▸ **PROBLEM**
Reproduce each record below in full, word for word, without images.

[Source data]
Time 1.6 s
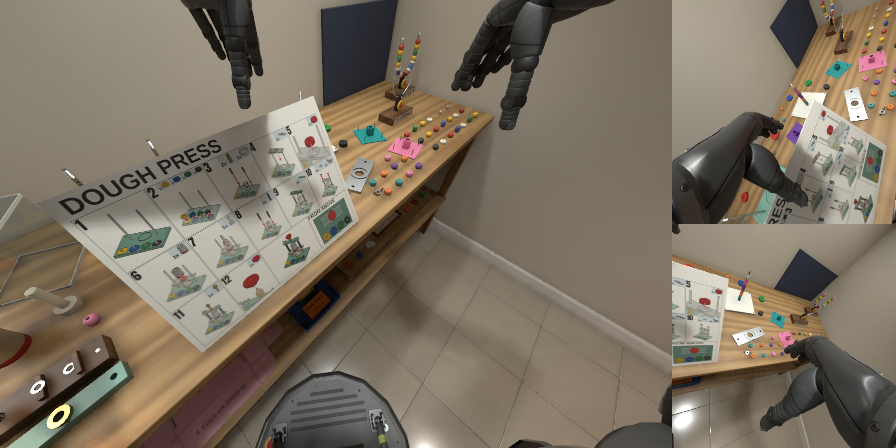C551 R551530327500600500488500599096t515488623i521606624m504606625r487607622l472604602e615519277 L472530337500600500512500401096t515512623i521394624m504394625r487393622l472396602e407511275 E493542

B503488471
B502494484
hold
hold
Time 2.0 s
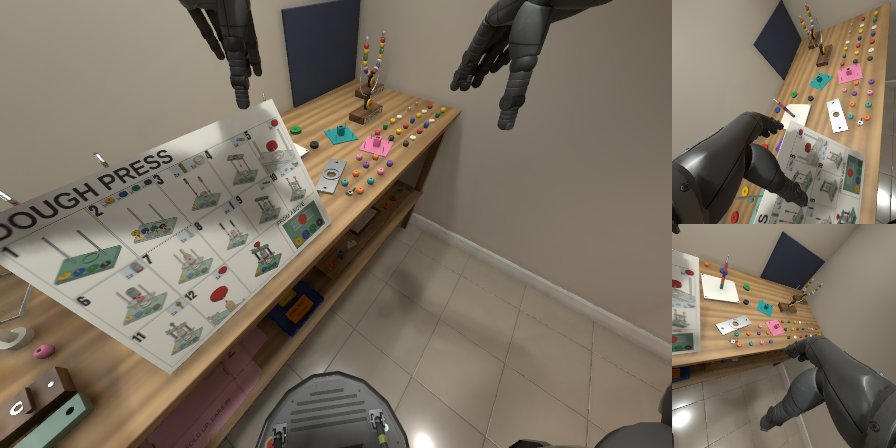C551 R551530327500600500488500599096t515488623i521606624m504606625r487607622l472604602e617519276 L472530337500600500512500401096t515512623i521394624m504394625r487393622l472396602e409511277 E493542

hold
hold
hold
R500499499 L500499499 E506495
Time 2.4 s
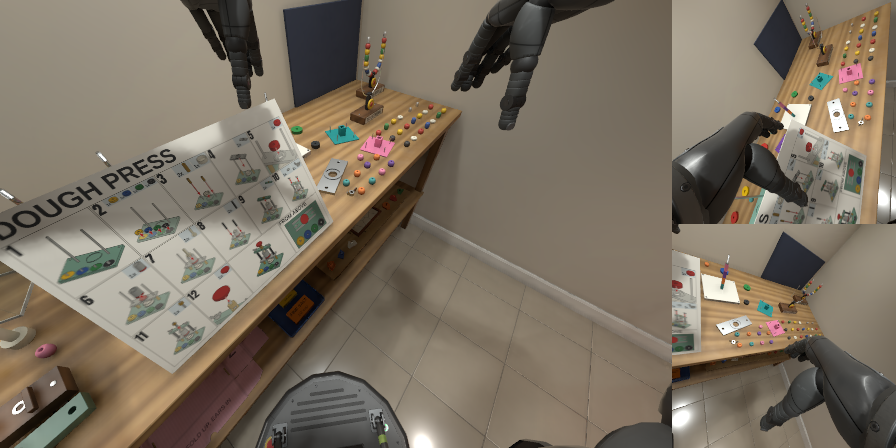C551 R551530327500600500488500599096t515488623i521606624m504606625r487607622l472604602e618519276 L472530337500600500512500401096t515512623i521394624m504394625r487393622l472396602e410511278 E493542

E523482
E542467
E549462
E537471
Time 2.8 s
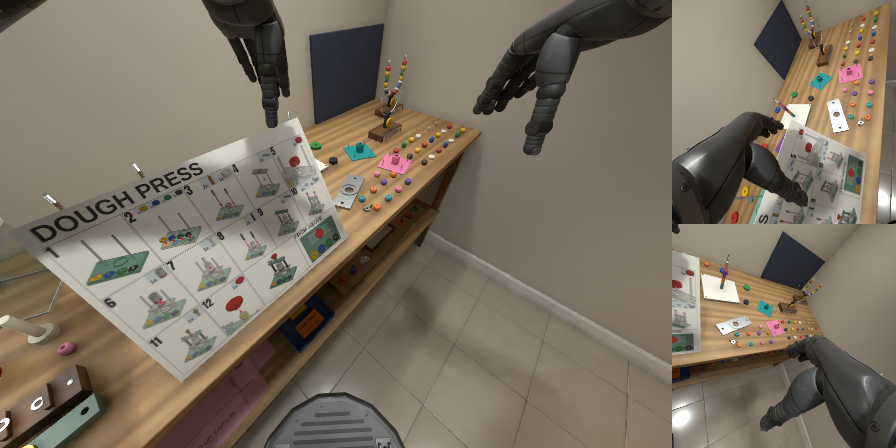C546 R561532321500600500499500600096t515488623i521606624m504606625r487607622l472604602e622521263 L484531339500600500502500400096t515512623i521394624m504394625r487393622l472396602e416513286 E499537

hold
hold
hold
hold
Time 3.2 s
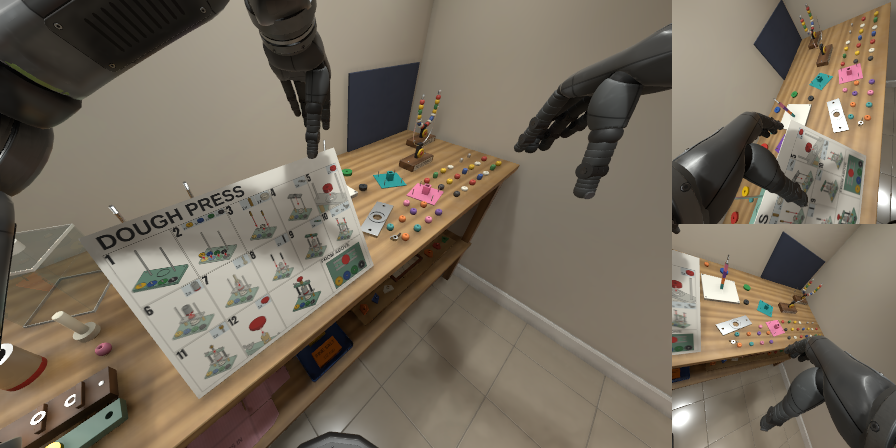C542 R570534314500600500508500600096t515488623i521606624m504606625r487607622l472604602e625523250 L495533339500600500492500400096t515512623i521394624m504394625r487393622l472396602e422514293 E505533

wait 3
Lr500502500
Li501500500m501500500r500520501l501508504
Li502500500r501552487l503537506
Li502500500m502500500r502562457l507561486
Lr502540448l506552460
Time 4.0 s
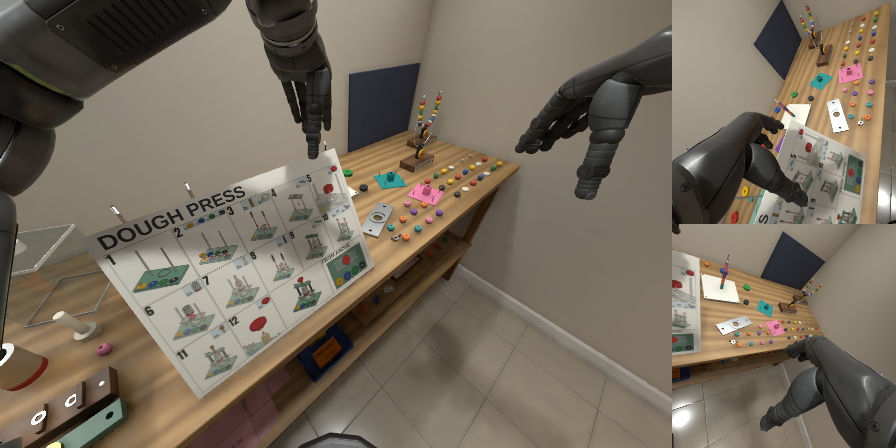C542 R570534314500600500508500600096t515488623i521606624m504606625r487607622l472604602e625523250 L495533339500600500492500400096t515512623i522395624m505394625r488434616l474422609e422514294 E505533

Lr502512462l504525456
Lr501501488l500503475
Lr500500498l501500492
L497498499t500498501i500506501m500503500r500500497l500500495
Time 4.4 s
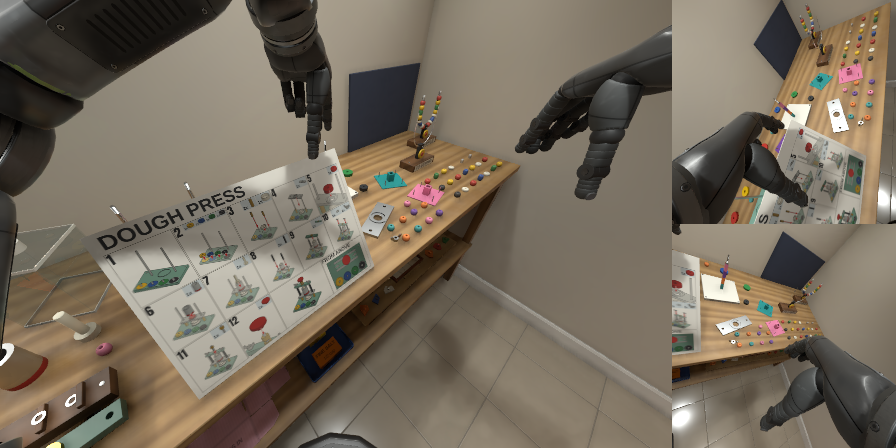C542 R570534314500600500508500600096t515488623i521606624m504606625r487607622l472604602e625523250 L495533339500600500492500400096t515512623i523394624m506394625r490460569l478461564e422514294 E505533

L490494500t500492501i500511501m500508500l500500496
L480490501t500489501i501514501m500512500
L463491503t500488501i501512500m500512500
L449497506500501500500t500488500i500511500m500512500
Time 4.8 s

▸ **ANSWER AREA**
Time 1.6 s
C551 R551530327500600500488500599096t515488623i521606624m504606625r487607622l472604602e615519277 L472530337500600500512500401096t515512623i521394624m504394625r487393622l472396602e407511275 E493542

B503488471
B502494484
hold
hold
Time 2.0 s
C551 R551530327500600500488500599096t515488623i521606624m504606625r487607622l472604602e617519276 L472530337500600500512500401096t515512623i521394624m504394625r487393622l472396602e409511277 E493542

hold
hold
hold
R500499499 L500499499 E506495
Time 2.4 s
C551 R551530327500600500488500599096t515488623i521606624m504606625r487607622l472604602e618519276 L472530337500600500512500401096t515512623i521394624m504394625r487393622l472396602e410511278 E493542

E523482
E542467
E549462
E537471
Time 2.8 s
C546 R561532321500600500499500600096t515488623i521606624m504606625r487607622l472604602e622521263 L484531339500600500502500400096t515512623i521394624m504394625r487393622l472396602e416513286 E499537

hold
hold
hold
hold
Time 3.2 s
C542 R570534314500600500508500600096t515488623i521606624m504606625r487607622l472604602e625523250 L495533339500600500492500400096t515512623i521394624m504394625r487393622l472396602e422514293 E505533

wait 3
Lr500502500
Li501500500m501500500r500520501l501508504
Li502500500r501552487l503537506
Li502500500m502500500r502562457l507561486
Lr502540448l506552460
Time 4.0 s
C542 R570534314500600500508500600096t515488623i521606624m504606625r487607622l472604602e625523250 L495533339500600500492500400096t515512623i522395624m505394625r488434616l474422609e422514294 E505533

Lr502512462l504525456
Lr501501488l500503475
Lr500500498l501500492
L497498499t500498501i500506501m500503500r500500497l500500495
Time 4.4 s
C542 R570534314500600500508500600096t515488623i521606624m504606625r487607622l472604602e625523250 L495533339500600500492500400096t515512623i523394624m506394625r490460569l478461564e422514294 E505533

L490494500t500492501i500511501m500508500l500500496
L480490501t500489501i501514501m500512500
L463491503t500488501i501512500m500512500
L449497506500501500500t500488500i500511500m500512500
Time 4.8 s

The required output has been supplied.